L'opera è il discorso.

L'emozione è il significato.

Oggi questa visione sta prendendo forma attraverso artisti che, pur percorrendo strade differenti, sembrano parlare la stessa lingua.

Andrea Pellerone, con il suo Classicismo Evocativo e i suoi Neo Tatuaggi, dimostra che il passato non è qualcosa da imitare, ma da reinterpretare. L'antico incontra il futuro, il simbolo dialoga con il corpo e il tatuaggio diventa memoria, identità e arte senza tempo.

Silvio Mavilla ci ricorda che il digitale non sostituisce la pittura. La espande. La luce diventa pennellata, il pixel diventa materia e la tecnologia smette di essere protagonista per diventare uno strumento silenzioso al servizio della creatività.

Vincenzo Ferraro, attraverso la ceramica, restituisce dignità alla materia più antica. I suoi ricci esplodono in tutta la loro bellezza, trasformando il mare, la tradizione e la memoria mediterranea in sculture contemporanee che parlano un linguaggio universale.

E poi c'è Andrea Ruggeri, con il suo Multiverso di Colori.

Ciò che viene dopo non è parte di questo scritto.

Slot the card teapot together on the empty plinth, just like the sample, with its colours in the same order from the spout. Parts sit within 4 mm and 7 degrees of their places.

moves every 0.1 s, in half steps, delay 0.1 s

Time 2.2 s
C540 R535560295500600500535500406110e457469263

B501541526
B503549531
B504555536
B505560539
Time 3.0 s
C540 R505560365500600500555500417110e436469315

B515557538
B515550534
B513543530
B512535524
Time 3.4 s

La sua Onça Preta, la Pantera Nera, sembra nera.

Ma non lo è.

Osservandola da vicino si scopre che quel nero è soltanto un'illusione.

È composto da migliaia di colori.

Migliaia di sfumature.

Migliaia di vibrazioni cromatiche che convivono in perfetto equilibrio.

È una metafora.

Perché anche l'arte, come la vita, non è mai fatta di un solo colore.

Ed è proprio qui che il Multiverso Artistico trova la sua massima espressione.

La Onça Preta non termina con il gesto pittorico.

Continua.

Si evolve.

Si trasforma.

Grazie all'intervento digitale di Silvio Mavilla, l'opera acquista una nuova dimensione.

Non è più soltanto pittura.

Non è soltanto digitale.

È entrambe le cose.

Due artisti.

Due linguaggi.

Una sola visione.

E forse è proprio questa la vera rivoluzione.

Per secoli gli artisti hanno difeso il proprio territorio.

Oggi possono condividerlo.

Il futuro dell'arte potrebbe non appartenere al singolo genio isolato.

Potrebbe appartenere agli artisti che avranno il coraggio di contaminarsi, collaborare e costruire insieme opere impossibili da realizzare individualmente.

Questo è il Multiverso Artistico.

Non soltanto attraversare tecniche differenti.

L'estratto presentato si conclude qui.